Banks' New Suspicious-Activity Form Due in 2 Weeks

After more than three months of delay, new suspicious- activity report forms for use by banks are finished and should be released within two weeks, government officials said Tuesday.

The new report - which banks are likely to begin filing in March - replaces the Criminal Referral Form and a box on Currency Transaction Reports that banks have been checking and backing up with documentation explaining the suspicious activity.

Joyce McDonald, a spokeswoman for the Treasury's Financial Crimes Enforcement Network, said the long-awaited forms need to be approved by the four banking and thrift regulators and the Internal Revenue Service.

A bank regulator said Wednesday that the new forms will mirror the three-page draft copy released in September, except for "a couple of nonsignificant changes."

However, the instructions bankers will use to complete the forms have been vastly expanded to include key parts of the regulations, according to a top Treasury official. The department's aim, she said, was to save bankers the trouble of looking up the rules when filling out the forms.

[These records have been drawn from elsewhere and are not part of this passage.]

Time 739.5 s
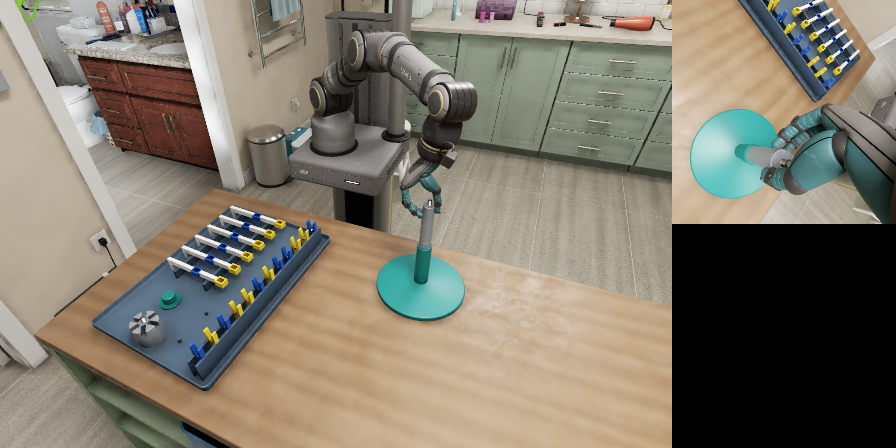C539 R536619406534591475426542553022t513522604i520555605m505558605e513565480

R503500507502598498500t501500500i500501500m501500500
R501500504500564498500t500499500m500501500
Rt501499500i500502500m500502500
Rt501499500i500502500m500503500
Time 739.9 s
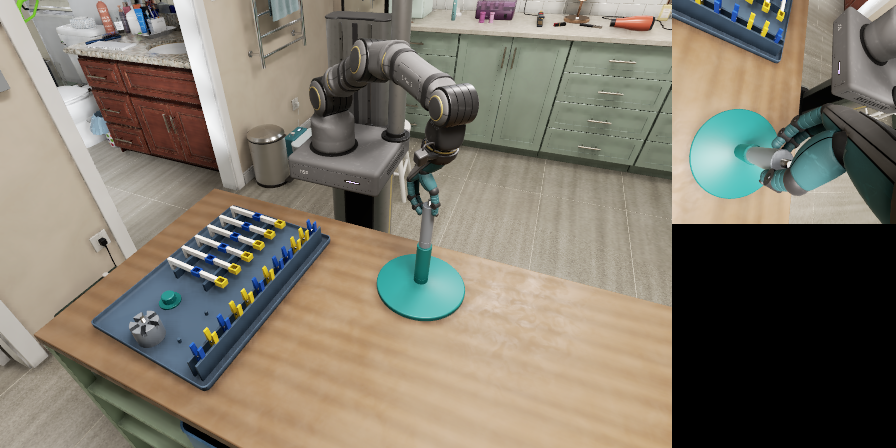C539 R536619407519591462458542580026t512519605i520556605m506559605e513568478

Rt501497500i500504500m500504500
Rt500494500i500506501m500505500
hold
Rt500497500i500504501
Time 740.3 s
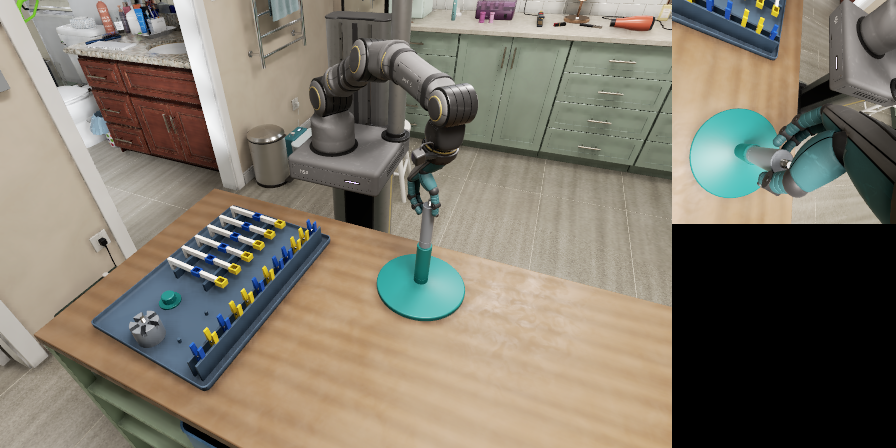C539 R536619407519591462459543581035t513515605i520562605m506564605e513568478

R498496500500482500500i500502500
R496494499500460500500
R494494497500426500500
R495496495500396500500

Suspicious-activity reports are required on cash transactions of $5,000 or more if a bank has a "substantial basis" for suspecting the customer. If there is no basis for suspicion, no filing is necessary for transactions under $25,000.

On the first page of the reports, bankers will provide information about their institution and the customer who conducted the transaction. The second page requests the date, dollar amount, and type of suspicious activity, information on any witness to the transaction, and the person preparing the report. The third page is for the banker's written comments.

The recent federal government shutdown contributed to the delayed release of the new forms because it kept people off the job who were setting up the data base on which the information will be stored. The government plans to require institutions to file these new reports with the Financial Crimes Enforcement Network rather than a number of agencies. The Treasury unit will be a clearing house for the data.